Relationships among measurements of the peptides, steroids, fat intake, and body fat
This evidence indicates that GAL and NPY, specifically in the PVN, ARC, MPOA, and ME, increase during proestrous. At this same time, there occurred a rise in the gonadal steroids in addition to an increase in the rats’ preference for fat and the weight of their inguinal body fat pad. The question to be addressed here is whether these temporally associated phenomena are directly and perhaps functionally related.

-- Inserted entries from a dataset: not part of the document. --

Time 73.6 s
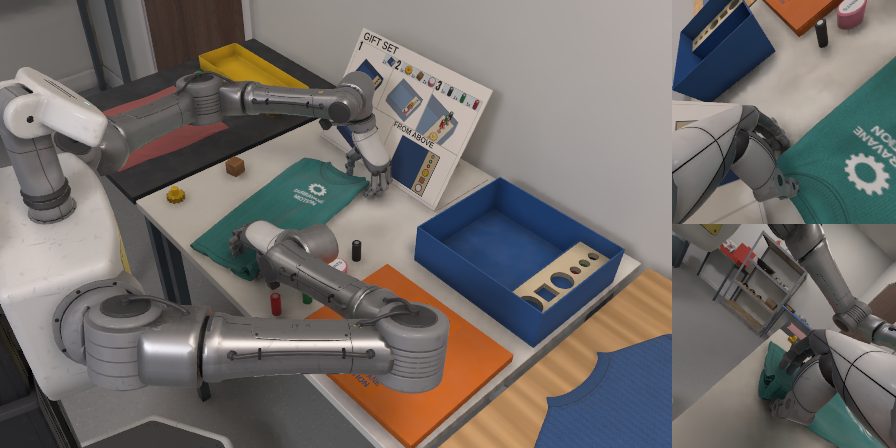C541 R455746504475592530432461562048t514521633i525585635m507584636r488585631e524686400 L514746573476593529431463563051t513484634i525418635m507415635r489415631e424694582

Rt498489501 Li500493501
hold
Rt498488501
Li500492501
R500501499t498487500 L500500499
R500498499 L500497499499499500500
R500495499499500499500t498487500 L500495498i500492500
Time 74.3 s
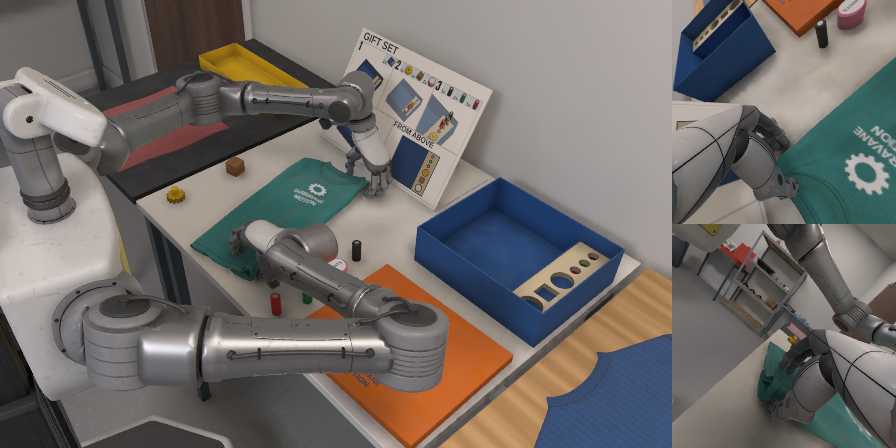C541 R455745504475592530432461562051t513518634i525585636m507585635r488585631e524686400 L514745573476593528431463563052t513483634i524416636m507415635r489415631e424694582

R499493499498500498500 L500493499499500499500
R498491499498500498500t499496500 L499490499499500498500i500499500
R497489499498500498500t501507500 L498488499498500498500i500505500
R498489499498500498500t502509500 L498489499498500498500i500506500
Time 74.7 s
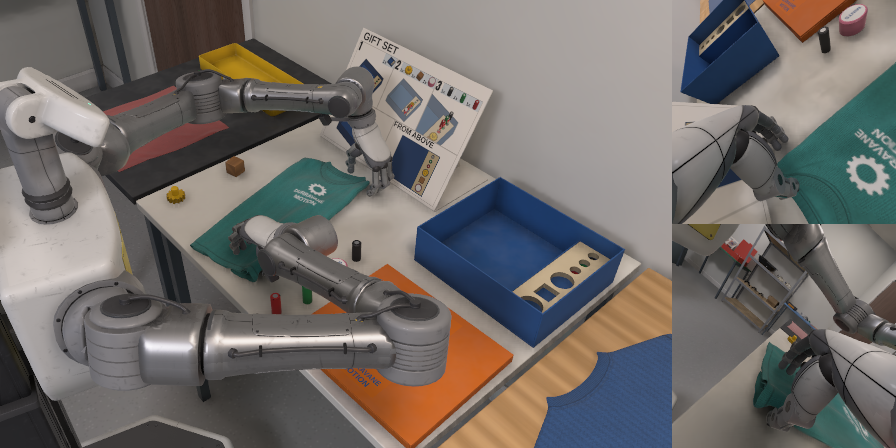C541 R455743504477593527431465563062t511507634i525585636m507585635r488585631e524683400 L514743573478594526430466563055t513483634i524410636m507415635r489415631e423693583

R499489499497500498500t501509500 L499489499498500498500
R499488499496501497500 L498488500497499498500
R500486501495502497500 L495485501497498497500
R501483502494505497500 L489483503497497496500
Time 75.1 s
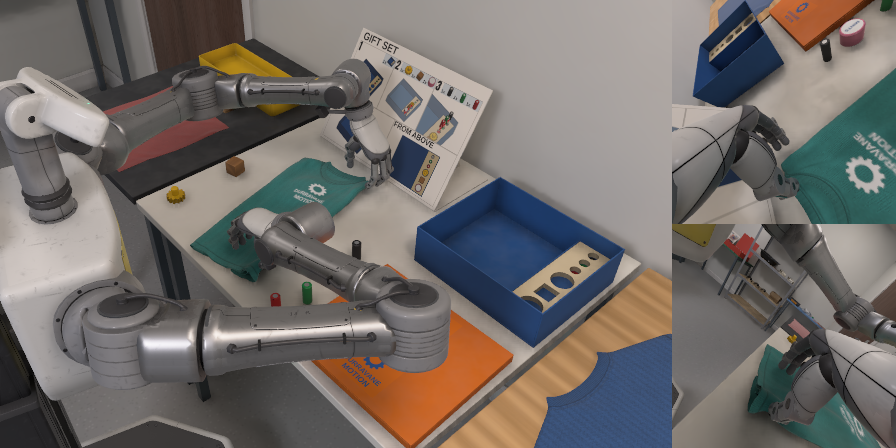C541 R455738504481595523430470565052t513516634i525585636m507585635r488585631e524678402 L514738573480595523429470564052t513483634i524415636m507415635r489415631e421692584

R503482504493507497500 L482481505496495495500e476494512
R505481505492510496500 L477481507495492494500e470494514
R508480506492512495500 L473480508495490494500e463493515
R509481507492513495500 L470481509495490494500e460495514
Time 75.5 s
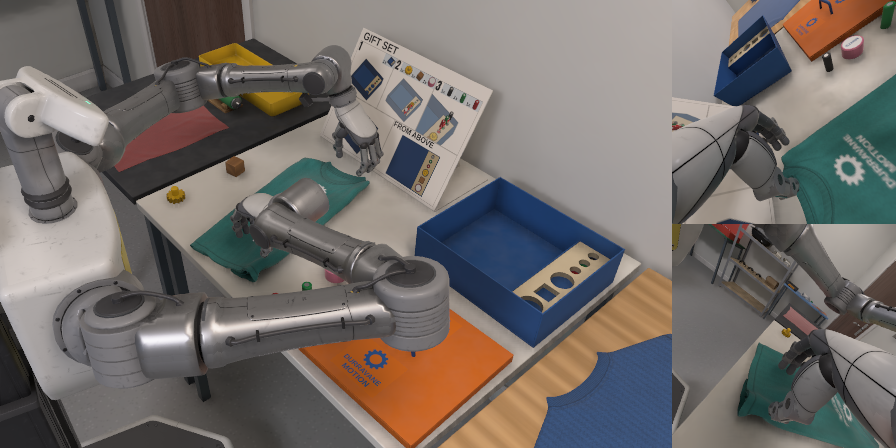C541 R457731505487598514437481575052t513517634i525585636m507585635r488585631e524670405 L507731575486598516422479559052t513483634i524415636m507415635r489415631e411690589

Correlational analyses within groups reveal some associations that are at least consistent with this possibility. The strongest correlations are detected for hypothalamic levels of GAL. For example, this peptide in rats receiving lab chow was positively related to circulating levels of PROG, specifically in the MPOA (r = 0.76; P < 0.05), PVN (r = 0.88; P < 0.05), and ME (r = 0.96; P < 0.05), whereas PVN GAL was also correlated with total Kcal intake (r = 0.81; P < 0.05). In the diet choice group, the importance of a specific nutrient in this relationship was supported by positive correlations, specifically during proestrous, between the ingestion of fat, but not carbohydrate or protein, and GAL in the PVN (r = 0.67; P < 0.05), ME (r = 0.69; P < 0.05), and, insignificantly, MPOA (r = 0.46; P = NS). Further, an association with body fat was reflected in its positive correlation with fat ingestion (r = 0.80; P < 0.01), PROG (r = 0.92; P < 0.01), and PVN GAL (r = 0.73; P < 0.05).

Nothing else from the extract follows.